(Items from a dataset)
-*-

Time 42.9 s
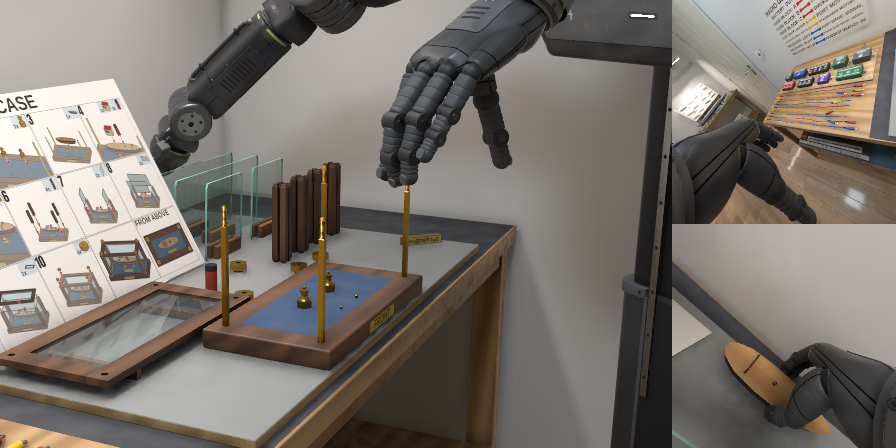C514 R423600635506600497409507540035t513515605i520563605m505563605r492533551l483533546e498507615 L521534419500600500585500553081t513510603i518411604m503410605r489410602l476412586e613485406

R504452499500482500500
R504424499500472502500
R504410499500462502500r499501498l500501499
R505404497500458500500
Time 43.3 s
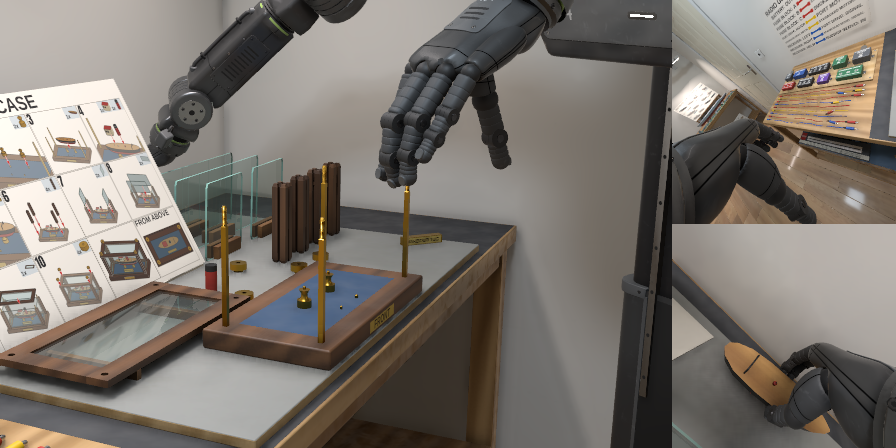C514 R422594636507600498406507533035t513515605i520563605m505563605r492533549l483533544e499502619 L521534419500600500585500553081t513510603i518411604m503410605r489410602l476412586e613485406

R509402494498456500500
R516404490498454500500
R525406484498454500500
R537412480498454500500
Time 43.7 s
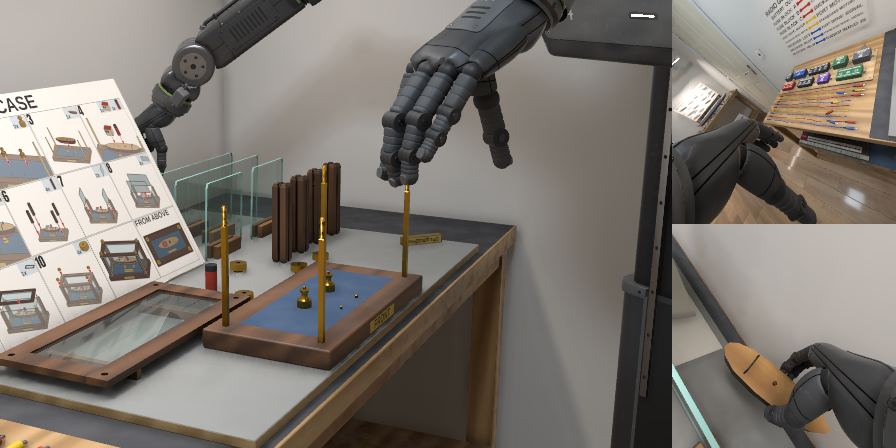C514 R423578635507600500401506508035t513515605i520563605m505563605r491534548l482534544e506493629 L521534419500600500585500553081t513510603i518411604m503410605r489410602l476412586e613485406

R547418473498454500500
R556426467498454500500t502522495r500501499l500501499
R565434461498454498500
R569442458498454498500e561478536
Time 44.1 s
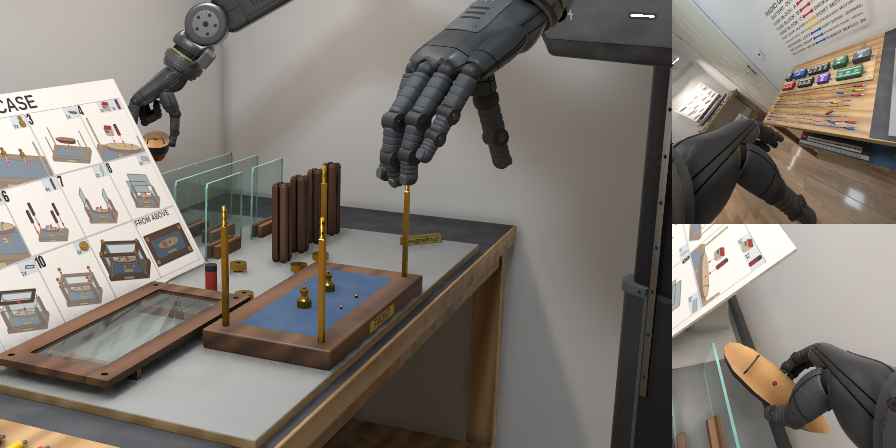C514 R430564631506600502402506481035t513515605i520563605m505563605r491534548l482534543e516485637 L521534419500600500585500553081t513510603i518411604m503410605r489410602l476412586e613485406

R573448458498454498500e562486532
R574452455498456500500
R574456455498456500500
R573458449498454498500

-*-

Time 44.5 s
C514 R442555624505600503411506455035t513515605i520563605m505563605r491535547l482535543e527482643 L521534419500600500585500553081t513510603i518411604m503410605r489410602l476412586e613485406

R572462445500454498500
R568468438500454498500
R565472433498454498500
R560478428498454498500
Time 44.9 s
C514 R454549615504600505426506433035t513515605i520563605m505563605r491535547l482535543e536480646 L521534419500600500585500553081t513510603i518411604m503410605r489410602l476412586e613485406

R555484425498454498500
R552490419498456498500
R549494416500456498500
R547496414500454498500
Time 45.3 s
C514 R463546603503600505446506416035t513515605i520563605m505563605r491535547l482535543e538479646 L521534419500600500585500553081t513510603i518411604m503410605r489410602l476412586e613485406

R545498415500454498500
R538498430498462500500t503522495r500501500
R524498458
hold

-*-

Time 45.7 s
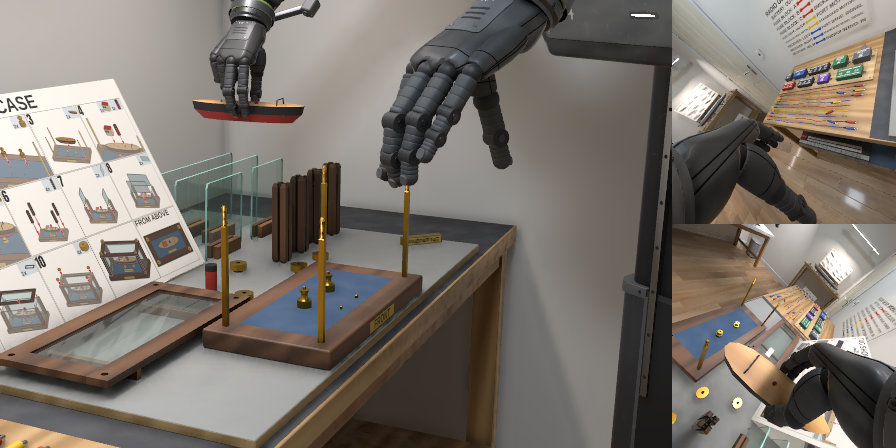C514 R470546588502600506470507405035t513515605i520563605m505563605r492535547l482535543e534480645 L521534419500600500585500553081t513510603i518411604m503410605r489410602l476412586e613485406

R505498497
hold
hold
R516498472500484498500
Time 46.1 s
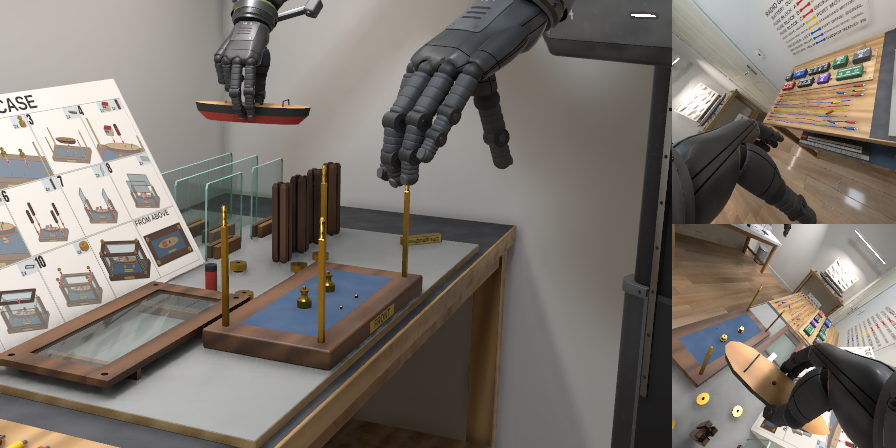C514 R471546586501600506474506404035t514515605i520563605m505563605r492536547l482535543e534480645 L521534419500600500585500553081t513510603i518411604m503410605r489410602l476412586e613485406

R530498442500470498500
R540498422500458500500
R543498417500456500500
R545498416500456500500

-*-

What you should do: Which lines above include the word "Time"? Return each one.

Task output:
Time 42.9 s
Time 43.3 s
Time 43.7 s
Time 44.1 s
Time 44.5 s
Time 44.9 s
Time 45.3 s
Time 45.7 s
Time 46.1 s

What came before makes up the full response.